The real challenge lies in the fact that there is no clear legal distinction. Neither the MDR nor the MPDG defines “testing tools” as a separate regulatory term. The distinction is made on a case-by-case basis and depends on whether the clinical question of the study has a recognizable connection to the evaluation of the software in question or not. This question is anything but trivial, especially when it comes to AI systems with learning algorithms and adaptive behavior. If a model is further trained during the course of a study or adjusts its output based on feedback, an additional question arises: what is actually being evaluated—the software at the start of the study or the software at the end of the study?
Why the Deletion of Article 82 of the MDR Exacerbates the Problem
In addition, the Commission’s proposal also calls for a revision of the classification rules for medical device software (MDSW). Rule 11 in Annex VIII of the MDR is to be amended so that more software falls under Class I, meaning it does not require a Notified Body assessment. This sounds like a simplification, but it carries a risk: If fewer software products are classified as high-risk and regulated accordingly, there could be a growing temptation to use software in clinical trials that falls below the radar of MDR requirements. At the same time, the EU AI Act regulates the classification of high-risk AI in the medical sector from a different angle, leading to a complex coexistence of two regulatory regimes that raises its own questions.
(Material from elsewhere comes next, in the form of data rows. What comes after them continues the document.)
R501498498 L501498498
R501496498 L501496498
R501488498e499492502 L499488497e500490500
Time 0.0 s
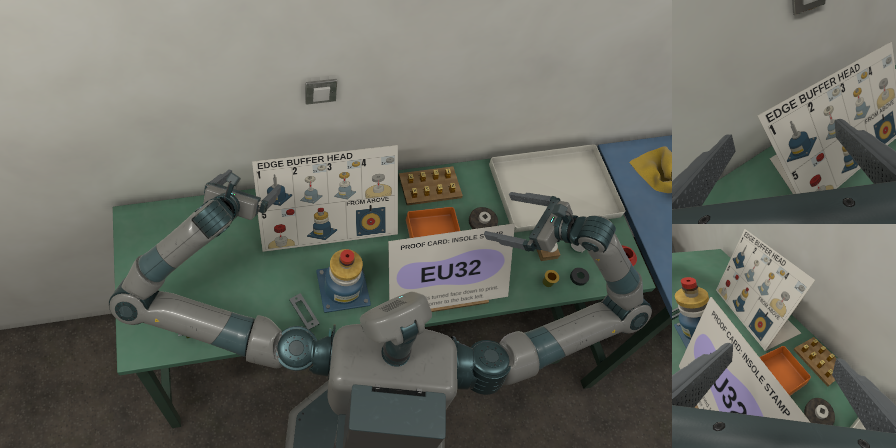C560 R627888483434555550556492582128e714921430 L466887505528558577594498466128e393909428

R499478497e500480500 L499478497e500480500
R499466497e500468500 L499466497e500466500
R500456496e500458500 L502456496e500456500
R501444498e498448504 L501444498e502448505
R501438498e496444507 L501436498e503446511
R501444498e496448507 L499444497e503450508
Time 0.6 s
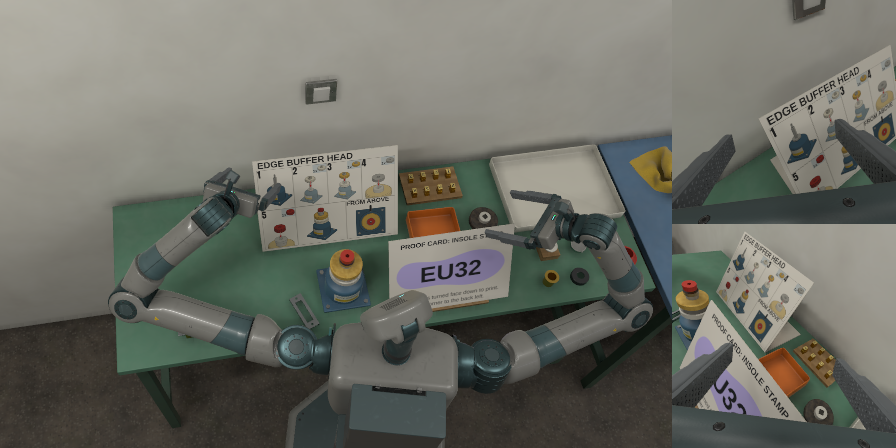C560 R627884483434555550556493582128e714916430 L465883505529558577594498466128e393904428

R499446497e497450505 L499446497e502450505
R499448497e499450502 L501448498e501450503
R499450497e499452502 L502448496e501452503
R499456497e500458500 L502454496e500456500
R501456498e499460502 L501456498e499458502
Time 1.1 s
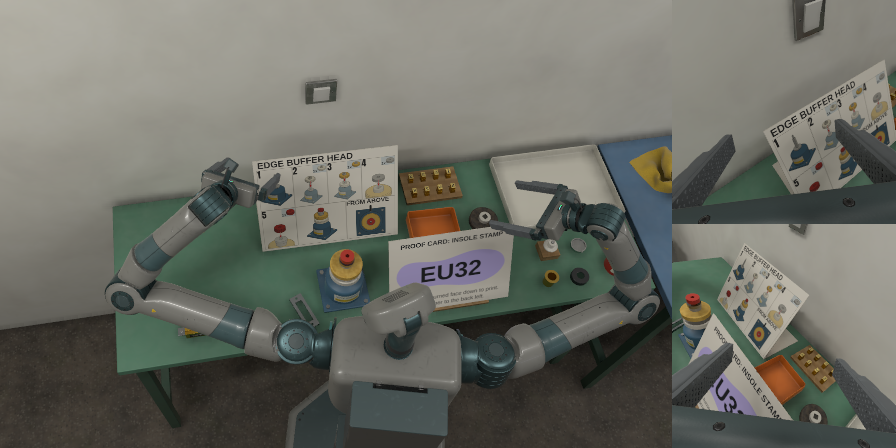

Particularly when it comes to software and AI, the distinction between Articles 62 and 82 of the MDR is therefore likely to be less decisive in the future; rather, the more critical question will be: “Test product or test aid?” This question must be answered earlier in the study design process than has been the case to date.
What this means specifically for sponsors and manufacturers
Regulatory authorities such as the US Food and Drug Administration (FDA) or the European Medicines Agency (EMA) play a crucial role in determining when biological tests are sufficient and when clinical trials are required. These agencies issue guidelines based on the type of product, materials and intended use. Manufacturers are required to follow these guidelines and conduct the appropriate tests before a product can be placed on the market.
Conclusion
The debate surrounding Article 82 of the MDR has long since ceased to be confined to academic research. The real regulatory challenge lies in addressing the use of software and AI in clinical settings within modern drug trials, and this challenge exists regardless of whether the current Commission proposal enters into force as is or in a modified form.
The more digital systems are involved in the generation of clinical evidence, the more difficult it becomes to draw a line between a methodological tool and an independent investigational device. Those who fail to address this issue systematically operate in a regulatory gray area that poses risks to data usability, approval, and patient safety.
The planned reform of the MDR could make the distinction between “investigational product” and “investigational device” the most important regulatory decision when planning clinical trials with a digital component. And that is a good reason to address this issue now.